The Eurovoc Thesaurus
Eurovoc is the classification system used by the European Parliament’s
Documentation Centre, by the Publications Office of the European Commission,
and by many documentation centres of national and regional parliaments. Eurovoc
has about 6000 hierarchically organised descriptor terms. Eurovoc will soon exist in one-to-one
translations in all official EU languages (and more) so that Eurovoc descriptors assigned to
documents in one language can be viewed in all other languages. Eurovoc is thus a powerful tool to
search and retrieve documents in a multilingual setting, and also to provide
information about the indexed texts in languages other than the text language.
See http://europa.eu/eurovoc/
for details.
Automating Eurovoc descriptor assignment
According
to current indexing practice, librarians or similar documentation specialists
choose a small set of the most appropriate Eurovoc descriptors for each text. The
JRC has developed an automatic system that tries to imitate the human process of
Eurovoc descriptor assignment, by
learning from sets of texts that have been indexed by librarians.
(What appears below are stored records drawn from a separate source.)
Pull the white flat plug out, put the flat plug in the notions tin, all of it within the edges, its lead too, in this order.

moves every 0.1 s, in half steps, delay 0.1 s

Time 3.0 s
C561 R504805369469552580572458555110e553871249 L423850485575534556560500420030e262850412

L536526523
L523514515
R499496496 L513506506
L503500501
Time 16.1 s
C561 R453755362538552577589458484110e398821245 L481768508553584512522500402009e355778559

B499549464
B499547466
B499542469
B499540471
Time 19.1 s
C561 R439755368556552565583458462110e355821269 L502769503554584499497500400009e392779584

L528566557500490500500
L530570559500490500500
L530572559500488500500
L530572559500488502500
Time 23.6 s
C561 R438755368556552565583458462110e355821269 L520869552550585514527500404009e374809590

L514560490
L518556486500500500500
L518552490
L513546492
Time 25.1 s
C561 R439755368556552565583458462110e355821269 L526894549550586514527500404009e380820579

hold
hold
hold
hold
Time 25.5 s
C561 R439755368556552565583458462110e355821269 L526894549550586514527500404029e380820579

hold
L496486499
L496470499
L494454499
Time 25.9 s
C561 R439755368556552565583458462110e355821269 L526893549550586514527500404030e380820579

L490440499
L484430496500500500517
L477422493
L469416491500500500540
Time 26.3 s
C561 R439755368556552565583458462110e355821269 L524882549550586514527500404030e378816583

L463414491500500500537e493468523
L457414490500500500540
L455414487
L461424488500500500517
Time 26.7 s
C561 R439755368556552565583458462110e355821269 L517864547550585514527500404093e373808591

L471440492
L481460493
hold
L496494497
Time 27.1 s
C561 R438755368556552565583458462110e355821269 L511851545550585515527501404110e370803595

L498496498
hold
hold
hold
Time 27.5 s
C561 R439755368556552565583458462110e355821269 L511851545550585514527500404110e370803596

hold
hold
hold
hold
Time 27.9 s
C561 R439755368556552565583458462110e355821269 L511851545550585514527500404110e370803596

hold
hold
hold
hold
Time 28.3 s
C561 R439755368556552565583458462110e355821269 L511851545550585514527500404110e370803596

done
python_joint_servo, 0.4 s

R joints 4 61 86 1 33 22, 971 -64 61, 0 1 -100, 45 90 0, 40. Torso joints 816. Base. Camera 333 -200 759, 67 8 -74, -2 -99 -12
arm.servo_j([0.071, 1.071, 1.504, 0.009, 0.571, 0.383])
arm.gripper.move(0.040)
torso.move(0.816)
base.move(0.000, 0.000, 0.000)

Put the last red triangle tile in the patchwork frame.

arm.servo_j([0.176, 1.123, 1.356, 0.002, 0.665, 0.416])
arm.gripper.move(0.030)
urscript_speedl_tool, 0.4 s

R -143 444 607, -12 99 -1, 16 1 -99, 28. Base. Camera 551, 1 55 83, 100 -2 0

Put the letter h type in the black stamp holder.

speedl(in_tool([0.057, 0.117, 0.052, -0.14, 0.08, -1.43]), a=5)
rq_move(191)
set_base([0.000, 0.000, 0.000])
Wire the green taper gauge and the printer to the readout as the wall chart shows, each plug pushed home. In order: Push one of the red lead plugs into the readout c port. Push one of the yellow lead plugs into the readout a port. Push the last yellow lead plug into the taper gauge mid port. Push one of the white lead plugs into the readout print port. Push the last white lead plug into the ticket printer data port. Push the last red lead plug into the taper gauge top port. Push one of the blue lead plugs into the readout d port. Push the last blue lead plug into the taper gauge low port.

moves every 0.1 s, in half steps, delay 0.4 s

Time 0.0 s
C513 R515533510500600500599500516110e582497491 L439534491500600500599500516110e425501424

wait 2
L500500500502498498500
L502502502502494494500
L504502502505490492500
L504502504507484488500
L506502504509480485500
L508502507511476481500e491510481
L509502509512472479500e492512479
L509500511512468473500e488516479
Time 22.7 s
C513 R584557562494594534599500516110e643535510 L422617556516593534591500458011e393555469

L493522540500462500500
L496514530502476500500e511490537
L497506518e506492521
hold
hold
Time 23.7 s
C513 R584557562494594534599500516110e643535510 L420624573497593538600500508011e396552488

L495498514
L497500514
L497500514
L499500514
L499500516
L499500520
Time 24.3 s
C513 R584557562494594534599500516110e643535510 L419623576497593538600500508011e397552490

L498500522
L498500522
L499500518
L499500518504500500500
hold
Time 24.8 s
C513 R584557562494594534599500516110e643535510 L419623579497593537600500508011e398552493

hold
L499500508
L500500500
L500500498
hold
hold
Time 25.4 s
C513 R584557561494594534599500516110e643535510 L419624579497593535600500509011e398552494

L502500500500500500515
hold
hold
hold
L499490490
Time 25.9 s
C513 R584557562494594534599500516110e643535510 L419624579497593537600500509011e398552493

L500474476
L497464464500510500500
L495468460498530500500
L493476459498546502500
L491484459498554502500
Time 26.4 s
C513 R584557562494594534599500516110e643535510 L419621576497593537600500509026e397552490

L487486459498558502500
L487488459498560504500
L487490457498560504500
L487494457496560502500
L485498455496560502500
Several
independent evaluations have shown that this automatic process does not reach
the quality of human descriptor assignment, but that it comes close enough to
be useful for some purposes. For instance, this software could be used to index
documents automatically that would otherwise not be indexed at all. Another
possibility is to use the automatic process as a first step in an interactive
indexing process where the machine suggests Eurovoc
descriptors which will then be verified by a human indexing professional to
improve indexing speed and consistency. The web page http://langtech.jrc.cec.eu.int/Eurovoc.html
summarises the method used and points to some related scientific publications. The
most detailed presentation of the system can be found in the report Cross-lingual Indexing, by Steinberger
and Pouliquen (2003), which can be found on that web site.
To
date, automatic Eurovoc indexing
has been applied to the eleven official pre-enlargement EU languages. Our aim
is to extend this automatic text analysis capacity to the new EU languages in
order to facilitate the integration of the new Member States and to facilitate
EU citizens’ access to texts written in the new EU languages (and vice versa). We
believe that this technology will help lower the language barrier in the ever
increasing jungle of European languages.
Workshop contents
During
the workshop, we will explain, in simple words, how the automatic system works
and what material is required to train the system for the new languages. No
technical knowledge is required, but it would be useful if you could contribute
with information on the indexing practice in your organisation: Does your
organisation use Eurovoc? Which
version? How long have you been using Eurovoc?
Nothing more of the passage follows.